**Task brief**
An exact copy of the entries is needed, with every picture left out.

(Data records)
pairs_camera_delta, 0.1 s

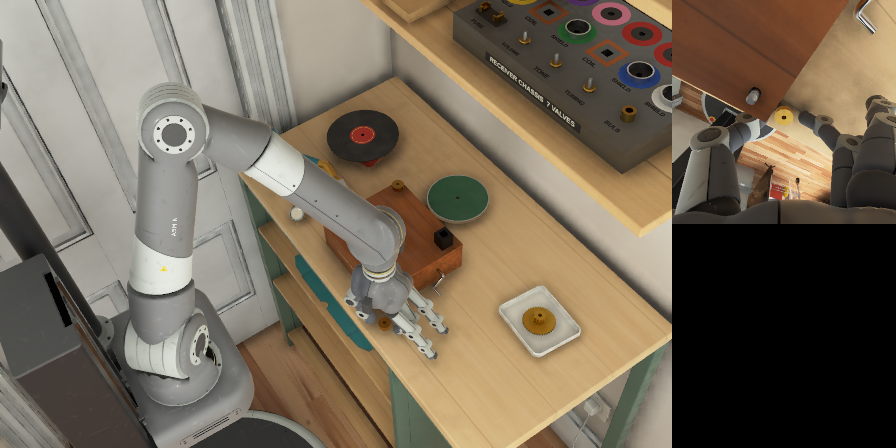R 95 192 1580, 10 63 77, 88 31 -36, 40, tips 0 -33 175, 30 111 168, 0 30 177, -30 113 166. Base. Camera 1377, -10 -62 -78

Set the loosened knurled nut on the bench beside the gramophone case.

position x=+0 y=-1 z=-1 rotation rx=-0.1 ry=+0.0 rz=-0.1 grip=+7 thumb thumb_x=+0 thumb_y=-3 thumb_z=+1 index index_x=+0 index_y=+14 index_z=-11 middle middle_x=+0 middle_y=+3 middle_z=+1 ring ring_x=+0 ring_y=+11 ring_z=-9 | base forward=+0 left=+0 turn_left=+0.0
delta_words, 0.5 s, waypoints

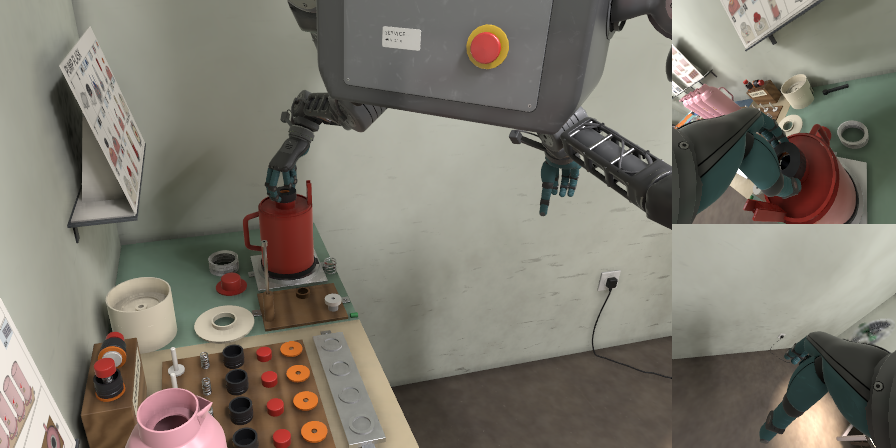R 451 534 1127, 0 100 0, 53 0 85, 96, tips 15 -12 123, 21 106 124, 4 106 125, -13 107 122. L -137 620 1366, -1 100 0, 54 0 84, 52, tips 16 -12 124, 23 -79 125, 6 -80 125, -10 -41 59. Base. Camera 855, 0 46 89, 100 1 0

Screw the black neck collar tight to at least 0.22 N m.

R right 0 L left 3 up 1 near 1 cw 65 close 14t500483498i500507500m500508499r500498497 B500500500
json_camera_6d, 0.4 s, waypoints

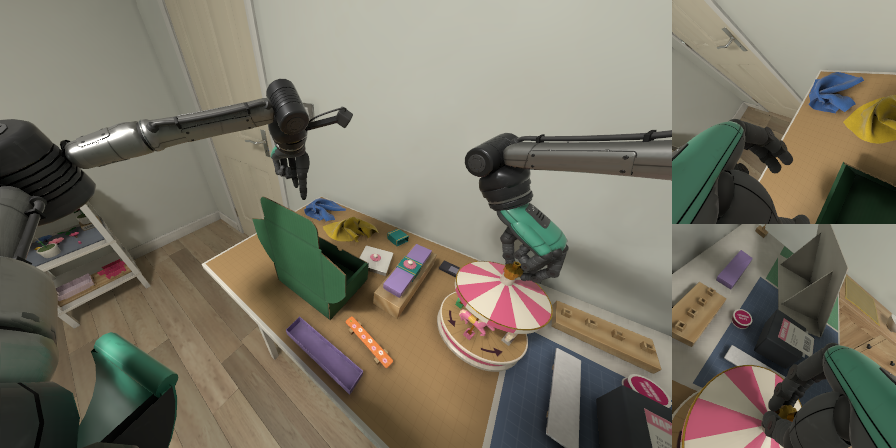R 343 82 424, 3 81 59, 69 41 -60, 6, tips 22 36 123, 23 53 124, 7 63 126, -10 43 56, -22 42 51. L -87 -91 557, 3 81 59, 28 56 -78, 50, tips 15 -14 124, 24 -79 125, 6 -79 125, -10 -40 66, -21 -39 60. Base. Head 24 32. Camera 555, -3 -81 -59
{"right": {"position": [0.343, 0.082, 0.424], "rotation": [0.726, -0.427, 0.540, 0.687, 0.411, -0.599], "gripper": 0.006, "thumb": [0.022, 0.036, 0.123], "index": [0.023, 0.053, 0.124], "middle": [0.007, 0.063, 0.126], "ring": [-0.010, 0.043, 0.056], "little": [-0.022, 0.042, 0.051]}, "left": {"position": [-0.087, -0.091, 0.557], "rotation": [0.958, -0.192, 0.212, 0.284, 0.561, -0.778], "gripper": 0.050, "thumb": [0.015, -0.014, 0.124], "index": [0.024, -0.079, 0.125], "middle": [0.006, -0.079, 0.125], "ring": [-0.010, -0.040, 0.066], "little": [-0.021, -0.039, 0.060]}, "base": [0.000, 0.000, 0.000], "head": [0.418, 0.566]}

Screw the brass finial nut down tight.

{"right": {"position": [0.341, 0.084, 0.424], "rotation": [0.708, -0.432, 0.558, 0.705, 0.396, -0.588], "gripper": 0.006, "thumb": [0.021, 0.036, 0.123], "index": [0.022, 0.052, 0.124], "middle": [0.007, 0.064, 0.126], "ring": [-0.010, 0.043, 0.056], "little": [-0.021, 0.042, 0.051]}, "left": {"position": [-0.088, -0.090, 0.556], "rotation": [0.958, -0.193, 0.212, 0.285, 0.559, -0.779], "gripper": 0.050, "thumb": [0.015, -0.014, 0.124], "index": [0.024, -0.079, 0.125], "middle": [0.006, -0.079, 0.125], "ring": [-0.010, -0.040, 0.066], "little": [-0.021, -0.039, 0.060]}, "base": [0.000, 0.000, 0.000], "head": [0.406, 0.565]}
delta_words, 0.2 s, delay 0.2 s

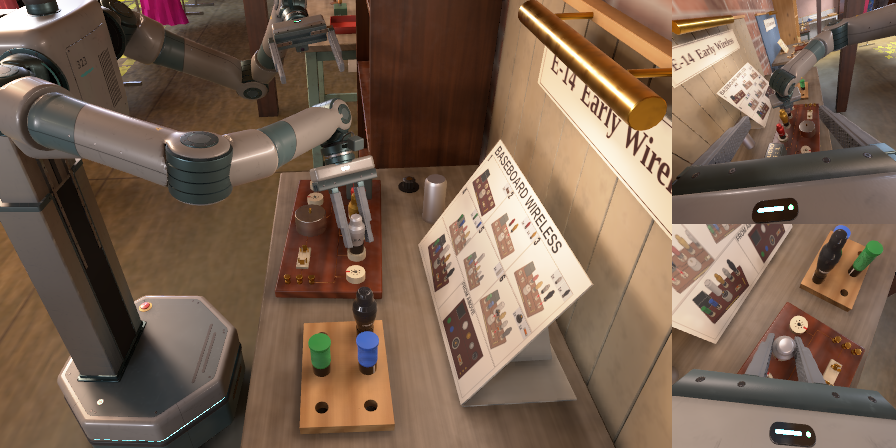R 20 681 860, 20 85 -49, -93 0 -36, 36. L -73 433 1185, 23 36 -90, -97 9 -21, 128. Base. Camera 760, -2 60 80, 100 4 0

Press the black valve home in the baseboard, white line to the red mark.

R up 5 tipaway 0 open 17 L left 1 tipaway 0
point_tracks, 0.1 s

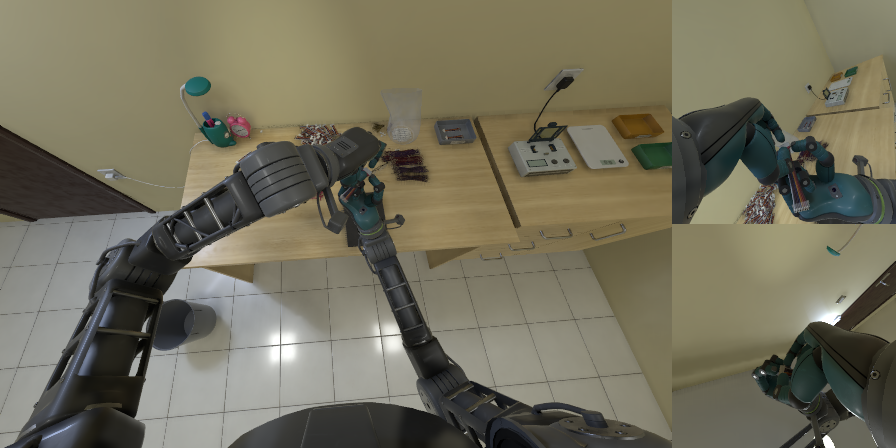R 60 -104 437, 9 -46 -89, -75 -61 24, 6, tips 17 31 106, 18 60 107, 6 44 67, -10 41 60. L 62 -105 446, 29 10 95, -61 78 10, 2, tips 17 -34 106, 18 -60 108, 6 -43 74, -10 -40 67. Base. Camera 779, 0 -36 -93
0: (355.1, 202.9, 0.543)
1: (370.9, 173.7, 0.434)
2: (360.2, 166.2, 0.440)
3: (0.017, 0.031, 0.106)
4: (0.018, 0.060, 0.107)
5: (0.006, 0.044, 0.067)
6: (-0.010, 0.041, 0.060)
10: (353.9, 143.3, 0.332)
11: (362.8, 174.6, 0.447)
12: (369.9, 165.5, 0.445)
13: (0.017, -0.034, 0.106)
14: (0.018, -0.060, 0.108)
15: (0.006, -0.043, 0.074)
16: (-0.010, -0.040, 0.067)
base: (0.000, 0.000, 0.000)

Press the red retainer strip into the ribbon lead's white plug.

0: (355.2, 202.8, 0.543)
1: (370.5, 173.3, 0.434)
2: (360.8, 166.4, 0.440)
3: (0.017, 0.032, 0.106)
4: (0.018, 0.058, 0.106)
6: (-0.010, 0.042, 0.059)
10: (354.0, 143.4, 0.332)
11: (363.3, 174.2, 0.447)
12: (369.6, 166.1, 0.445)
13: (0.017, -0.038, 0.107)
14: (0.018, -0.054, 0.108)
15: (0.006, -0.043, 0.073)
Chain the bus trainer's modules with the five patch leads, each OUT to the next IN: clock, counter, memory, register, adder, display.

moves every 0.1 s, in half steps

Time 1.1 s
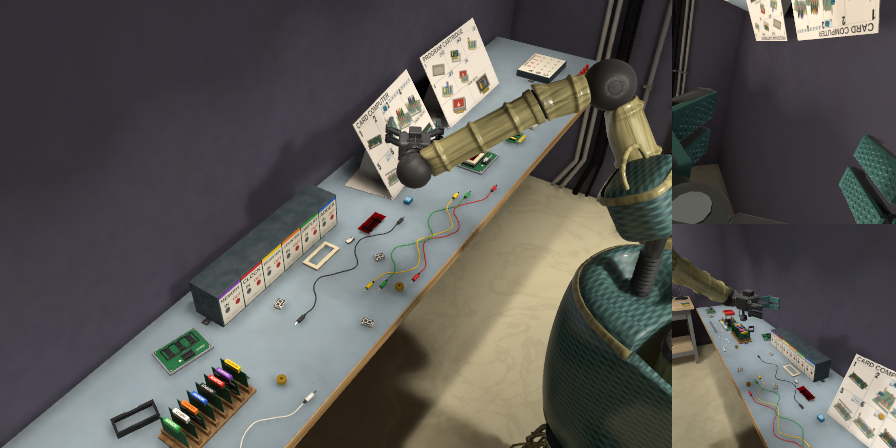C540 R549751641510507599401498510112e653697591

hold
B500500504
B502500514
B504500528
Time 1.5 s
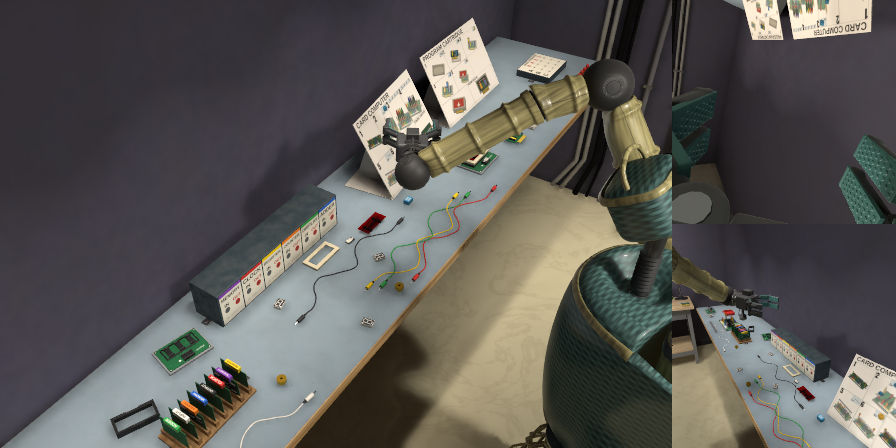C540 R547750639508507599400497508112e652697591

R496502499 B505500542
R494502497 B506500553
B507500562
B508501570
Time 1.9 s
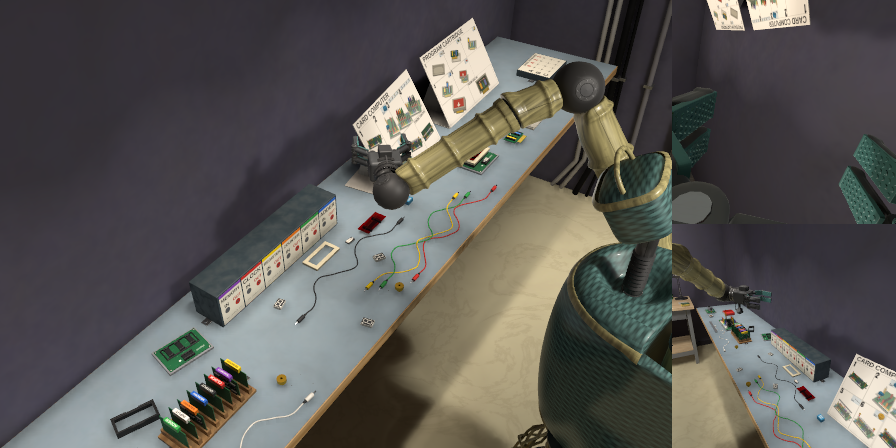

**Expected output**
pairs_camera_delta, 0.1 s

R 95 192 1580, 10 63 77, 88 31 -36, 40, tips 0 -33 175, 30 111 168, 0 30 177, -30 113 166. Base. Camera 1377, -10 -62 -78

Set the loosened knurled nut on the bench beside the gramophone case.

position x=+0 y=-1 z=-1 rotation rx=-0.1 ry=+0.0 rz=-0.1 grip=+7 thumb thumb_x=+0 thumb_y=-3 thumb_z=+1 index index_x=+0 index_y=+14 index_z=-11 middle middle_x=+0 middle_y=+3 middle_z=+1 ring ring_x=+0 ring_y=+11 ring_z=-9 | base forward=+0 left=+0 turn_left=+0.0
delta_words, 0.5 s, waypoints

R 451 534 1127, 0 100 0, 53 0 85, 96, tips 15 -12 123, 21 106 124, 4 106 125, -13 107 122. L -137 620 1366, -1 100 0, 54 0 84, 52, tips 16 -12 124, 23 -79 125, 6 -80 125, -10 -41 59. Base. Camera 855, 0 46 89, 100 1 0

Screw the black neck collar tight to at least 0.22 N m.

R right 0 L left 3 up 1 near 1 cw 65 close 14t500483498i500507500m500508499r500498497 B500500500
json_camera_6d, 0.4 s, waypoints

R 343 82 424, 3 81 59, 69 41 -60, 6, tips 22 36 123, 23 53 124, 7 63 126, -10 43 56, -22 42 51. L -87 -91 557, 3 81 59, 28 56 -78, 50, tips 15 -14 124, 24 -79 125, 6 -79 125, -10 -40 66, -21 -39 60. Base. Head 24 32. Camera 555, -3 -81 -59
{"right": {"position": [0.343, 0.082, 0.424], "rotation": [0.726, -0.427, 0.540, 0.687, 0.411, -0.599], "gripper": 0.006, "thumb": [0.022, 0.036, 0.123], "index": [0.023, 0.053, 0.124], "middle": [0.007, 0.063, 0.126], "ring": [-0.010, 0.043, 0.056], "little": [-0.022, 0.042, 0.051]}, "left": {"position": [-0.087, -0.091, 0.557], "rotation": [0.958, -0.192, 0.212, 0.284, 0.561, -0.778], "gripper": 0.050, "thumb": [0.015, -0.014, 0.124], "index": [0.024, -0.079, 0.125], "middle": [0.006, -0.079, 0.125], "ring": [-0.010, -0.040, 0.066], "little": [-0.021, -0.039, 0.060]}, "base": [0.000, 0.000, 0.000], "head": [0.418, 0.566]}

Screw the brass finial nut down tight.

{"right": {"position": [0.341, 0.084, 0.424], "rotation": [0.708, -0.432, 0.558, 0.705, 0.396, -0.588], "gripper": 0.006, "thumb": [0.021, 0.036, 0.123], "index": [0.022, 0.052, 0.124], "middle": [0.007, 0.064, 0.126], "ring": [-0.010, 0.043, 0.056], "little": [-0.021, 0.042, 0.051]}, "left": {"position": [-0.088, -0.090, 0.556], "rotation": [0.958, -0.193, 0.212, 0.285, 0.559, -0.779], "gripper": 0.050, "thumb": [0.015, -0.014, 0.124], "index": [0.024, -0.079, 0.125], "middle": [0.006, -0.079, 0.125], "ring": [-0.010, -0.040, 0.066], "little": [-0.021, -0.039, 0.060]}, "base": [0.000, 0.000, 0.000], "head": [0.406, 0.565]}
delta_words, 0.2 s, delay 0.2 s

R 20 681 860, 20 85 -49, -93 0 -36, 36. L -73 433 1185, 23 36 -90, -97 9 -21, 128. Base. Camera 760, -2 60 80, 100 4 0

Press the black valve home in the baseboard, white line to the red mark.

R up 5 tipaway 0 open 17 L left 1 tipaway 0
point_tracks, 0.1 s

R 60 -104 437, 9 -46 -89, -75 -61 24, 6, tips 17 31 106, 18 60 107, 6 44 67, -10 41 60. L 62 -105 446, 29 10 95, -61 78 10, 2, tips 17 -34 106, 18 -60 108, 6 -43 74, -10 -40 67. Base. Camera 779, 0 -36 -93
0: (355.1, 202.9, 0.543)
1: (370.9, 173.7, 0.434)
2: (360.2, 166.2, 0.440)
3: (0.017, 0.031, 0.106)
4: (0.018, 0.060, 0.107)
5: (0.006, 0.044, 0.067)
6: (-0.010, 0.041, 0.060)
10: (353.9, 143.3, 0.332)
11: (362.8, 174.6, 0.447)
12: (369.9, 165.5, 0.445)
13: (0.017, -0.034, 0.106)
14: (0.018, -0.060, 0.108)
15: (0.006, -0.043, 0.074)
16: (-0.010, -0.040, 0.067)
base: (0.000, 0.000, 0.000)

Press the red retainer strip into the ribbon lead's white plug.

0: (355.2, 202.8, 0.543)
1: (370.5, 173.3, 0.434)
2: (360.8, 166.4, 0.440)
3: (0.017, 0.032, 0.106)
4: (0.018, 0.058, 0.106)
6: (-0.010, 0.042, 0.059)
10: (354.0, 143.4, 0.332)
11: (363.3, 174.2, 0.447)
12: (369.6, 166.1, 0.445)
13: (0.017, -0.038, 0.107)
14: (0.018, -0.054, 0.108)
15: (0.006, -0.043, 0.073)
Chain the bus trainer's modules with the five patch leads, each OUT to the next IN: clock, counter, memory, register, adder, display.

moves every 0.1 s, in half steps

Time 1.1 s
C540 R549751641510507599401498510112e653697591

hold
B500500504
B502500514
B504500528
Time 1.5 s
C540 R547750639508507599400497508112e652697591

R496502499 B505500542
R494502497 B506500553
B507500562
B508501570
Time 1.9 s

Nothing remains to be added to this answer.